Article XVIII — The Home Rule Amendment

{¶ 23} The Home Rule Amendment to the Ohio Constitution, Article XVIII, permits municipalities “to exercise all powers of local self-government and to adopt and enforce within their limits such local police, sanitary and other similar regulations, as are not in conflict with general laws.” Section 3, Article XVIII.

{¶ 24} A home-rule analysis presents a three-step process. Am. Fin. Servs. Assn. v. Cleveland, 112 Ohio St.3d 170, 2006-Ohio-6043, 858 N.E.2d 776, ¶ 23-24; see also Mendenhall v. Akron, 117 Ohio St.3d 33, 2008-Ohio-270, 881 N.E.2d 255, ¶ 17. The first step is to determine whether the ordinance at issue “ ‘involves an exercise of local self-government or an exercise of local police power.’ ” Am. Fin. Servs. at ¶ 23, quoting Twinsburg v. State Emp. Relations Bd. (1988), 39 Ohio St.3d 226, 228, 530 N.E.2d 26, overruled on other grounds, Rocky River v. State Emp. Relations Bd. (1989), 43 Ohio St.3d 1, 20, 539 N.E.2d 103. If the ordinance is one relating solely to matters of self-government, “the analysis stops, because the Constitution authorizes a municipality to exercise all powers of local self-government within its jurisdiction.” Id.

{¶ 25} The second step, which becomes necessary if the local ordinance is an exercise of police power, requires a review of the statute to determine whether it is a general law under our four-part test announced in Canton v. State, 95 Ohio St.3d 149, 2002-Ohio-2005, 766 N.E.2d 963, syllabus. See also Mendenhall, 117 Ohio St.3d 33, 2008-Ohio-270, 881 N.E.2d 255, ¶ 18. If the statute qualifies as a *100general law under this test, the local ordinance must give way if it conflicts with the general law. Id.
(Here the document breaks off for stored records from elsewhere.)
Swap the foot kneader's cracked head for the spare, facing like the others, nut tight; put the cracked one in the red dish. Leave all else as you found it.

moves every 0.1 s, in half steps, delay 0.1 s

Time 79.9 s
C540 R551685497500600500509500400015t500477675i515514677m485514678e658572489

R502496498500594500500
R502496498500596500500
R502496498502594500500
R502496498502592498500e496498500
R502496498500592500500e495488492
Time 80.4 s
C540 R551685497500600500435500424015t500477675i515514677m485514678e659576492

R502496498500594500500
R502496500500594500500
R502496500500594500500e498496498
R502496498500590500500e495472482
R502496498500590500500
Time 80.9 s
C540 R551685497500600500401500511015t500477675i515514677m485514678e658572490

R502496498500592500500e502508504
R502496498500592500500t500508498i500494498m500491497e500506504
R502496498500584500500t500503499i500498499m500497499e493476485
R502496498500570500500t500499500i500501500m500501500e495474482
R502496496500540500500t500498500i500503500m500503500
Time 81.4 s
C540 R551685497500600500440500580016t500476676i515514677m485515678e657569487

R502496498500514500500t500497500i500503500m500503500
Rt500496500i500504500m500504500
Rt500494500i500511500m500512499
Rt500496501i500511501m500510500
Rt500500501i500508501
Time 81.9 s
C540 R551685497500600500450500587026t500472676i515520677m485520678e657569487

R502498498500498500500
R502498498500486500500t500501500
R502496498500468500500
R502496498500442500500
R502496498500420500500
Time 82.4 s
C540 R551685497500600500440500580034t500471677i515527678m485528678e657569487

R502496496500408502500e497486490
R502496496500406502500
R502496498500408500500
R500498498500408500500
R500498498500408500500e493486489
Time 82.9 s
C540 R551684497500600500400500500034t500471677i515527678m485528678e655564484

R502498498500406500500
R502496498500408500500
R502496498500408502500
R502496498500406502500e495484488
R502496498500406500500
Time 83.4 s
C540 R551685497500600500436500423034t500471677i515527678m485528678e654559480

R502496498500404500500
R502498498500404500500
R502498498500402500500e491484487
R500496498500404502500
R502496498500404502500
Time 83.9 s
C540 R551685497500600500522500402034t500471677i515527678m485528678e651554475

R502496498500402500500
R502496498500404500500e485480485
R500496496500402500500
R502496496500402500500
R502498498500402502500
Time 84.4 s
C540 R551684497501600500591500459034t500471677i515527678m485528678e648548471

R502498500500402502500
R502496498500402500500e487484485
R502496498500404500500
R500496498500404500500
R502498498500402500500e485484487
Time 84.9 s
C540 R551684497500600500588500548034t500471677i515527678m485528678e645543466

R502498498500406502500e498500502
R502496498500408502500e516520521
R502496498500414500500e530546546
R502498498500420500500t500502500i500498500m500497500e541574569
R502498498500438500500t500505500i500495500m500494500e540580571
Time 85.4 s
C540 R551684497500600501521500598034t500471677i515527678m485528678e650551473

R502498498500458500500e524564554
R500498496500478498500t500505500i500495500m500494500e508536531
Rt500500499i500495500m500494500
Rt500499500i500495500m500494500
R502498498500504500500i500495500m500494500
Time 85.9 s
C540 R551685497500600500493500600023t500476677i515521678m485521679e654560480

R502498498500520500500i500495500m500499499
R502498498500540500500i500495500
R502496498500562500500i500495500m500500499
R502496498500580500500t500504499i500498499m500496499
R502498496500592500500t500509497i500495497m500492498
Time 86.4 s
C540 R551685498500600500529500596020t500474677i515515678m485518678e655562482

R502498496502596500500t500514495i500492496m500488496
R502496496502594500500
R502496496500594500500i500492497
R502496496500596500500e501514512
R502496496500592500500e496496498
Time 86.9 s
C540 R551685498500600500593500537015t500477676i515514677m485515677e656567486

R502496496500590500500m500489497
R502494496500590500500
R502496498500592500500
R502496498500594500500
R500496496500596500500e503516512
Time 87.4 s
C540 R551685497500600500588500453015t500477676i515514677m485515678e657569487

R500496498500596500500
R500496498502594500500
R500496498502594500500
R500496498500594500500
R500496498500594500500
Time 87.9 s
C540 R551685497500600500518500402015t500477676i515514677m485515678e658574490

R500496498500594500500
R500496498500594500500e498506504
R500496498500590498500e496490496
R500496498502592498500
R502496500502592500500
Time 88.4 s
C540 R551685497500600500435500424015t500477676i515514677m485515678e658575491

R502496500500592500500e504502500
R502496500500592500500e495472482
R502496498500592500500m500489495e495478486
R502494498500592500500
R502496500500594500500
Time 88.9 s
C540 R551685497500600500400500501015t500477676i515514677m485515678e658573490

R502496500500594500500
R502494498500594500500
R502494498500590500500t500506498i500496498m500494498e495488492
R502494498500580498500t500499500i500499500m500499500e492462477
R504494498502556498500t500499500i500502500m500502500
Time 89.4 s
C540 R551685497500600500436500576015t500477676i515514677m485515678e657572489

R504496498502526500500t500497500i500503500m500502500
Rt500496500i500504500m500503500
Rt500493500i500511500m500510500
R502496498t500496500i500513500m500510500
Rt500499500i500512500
{¶ 26} The final step in the analysis, therefore, is to determine whether the ordinance conflicts with the statute, i.e., “whether the ordinance permits or licenses that which the statute forbids * * *, and vice versa.” Struthers v. Sokol (1923), 108 Ohio St. 263, 140 N.E. 519, at paragraph two of the syllabus; see also Marich v. Bob Bennett Constr. Co., 116 Ohio St.3d 553, 2008-Ohio-92, 880 N.E.2d 906, ¶ 30.

{¶ 27} Clyde makes two separate arguments in support of its position that the ordinance is a constitutional exercise of its home-rule power. First, Clyde argues that regulation of its city parks is purely a matter of local self-government and, therefore, that the city is within its power to enact the legislation regardless of the applicable state statute. Second, Clyde argues that even if the ordinance is an exercise of its police power, R.C. 2923.126 is not a general law according to our Canton test, because it does not apply uniformly throughout the state. According to Clyde, the concealed-handgun law’s multiple exceptions render uniform application impossible.

{¶ 28} Ohioans for Concealed Carry, on the other hand, maintains that the very language of the ordinance supports the conclusion that it is one of police power and that the regulation of firearm possession is a prime example of the exercise of that power. Ohioans for Concealed Carry also contends that the exceptions, though numerous, apply uniformly throughout the state and do not affect uniform application or enforcement, meaning that the statute constitutes a general law. Because the arguments presented require examination of multiple aspects of the home-rule analysis, we will conduct a complete examination of each facet of that test.

{¶ 29} Before beginning our analysis, however, we note that the appellate court held that R.C. 9.68 and 2923.126 preempted the Clyde ordinance. Ohioans for Concealed Carry Inc., 2007-Ohio-1733, 2007 WL 1098347, ¶ 12. But as we stated in Am. Fin., “[a] statement by the General Assembly of its intent to preempt a field of legislation is a statement of legislative intent” that may be considered in a home-rule analysis but does not dispose of the issue. Am. Fin. Servs. Assn., 112 Ohio St.3d 170, 2006-Ohio-6043, 858 N.E.2d 776, ¶ 31. Accordingly, although R.C. 9.68 and 2923.126 embody the General Assembly’s intent to occupy the field of handgun possession in Ohio, that intent “does not trump the constitutional authority of municipalities to enact legislation pursuant to the Home Rule Amendment, provided that the local legislation is not in conflict with general laws.” Id. We therefore proceed to apply the test established in Canton.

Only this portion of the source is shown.